Birrell checks in with Japanese players on social media and others in IRC chat, reporting his stats and catching up on theirs. In October 2011 he saw many of them in person at the Classic Tetris World Championships in Los Angeles. They share tips, tricks, even tutorials. It’s like they all realize that only by knowing how the others are doing can they fuel their own drive to improve.

“I don’t think that high school is competitive enough. There’s too much emphasis on making people not feel bad,” Birrell said. “If you want people to do well, they have to compete.”

6. Know when to take a break

Birrell has one trophy left to claim from the Tetris: The Grand Master series — the Classic Grand Master title in TGM3. Unlike most Tetris Grand Master titles, you can’t claim the Classic crown with one stellar round, but a streak of them.

“It’s stupidly hard,” Birrell said.

After 18 grueling hours of Classic mode play — “pretty much all my free time” — he got to the promotional exam needed to secure the title, a milestone no one else outside Japan had reached then or since, but failed. He reached the exam five more times in the ensuing weeks with no success. Finally, he took a break, putting time into newest competitive obsession — pinball — before he comes back for another try — hopefully with fresh eyes.

7. Ignore the critics

Birrell thinks of himself as a digital athlete. But to many Americans, at least, gaming is strictly self-entertainment. That makes it tough for Birrell to explain how his incessant play is anything but.

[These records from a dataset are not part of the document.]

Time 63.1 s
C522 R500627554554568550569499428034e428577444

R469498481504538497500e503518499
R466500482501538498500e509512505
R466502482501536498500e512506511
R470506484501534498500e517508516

“I hear that a lot — it’s just a game, or whatever,” he said. “There’s not a lot of inherent value in lots of things. It’s just what you make it.”

Reaching the top of those leaderboards has taught Birrell that he can reach the top of anything. That’s a great lesson. And when he earns his UW computer science degree and gets a job doing one thing he knows he’ll love — programming — he plans to give back to the gaming community that helped him learn it. Even as he struggles to conquer yet another game, and another, and another.

“Gaming is me. I couldn’t not do it.”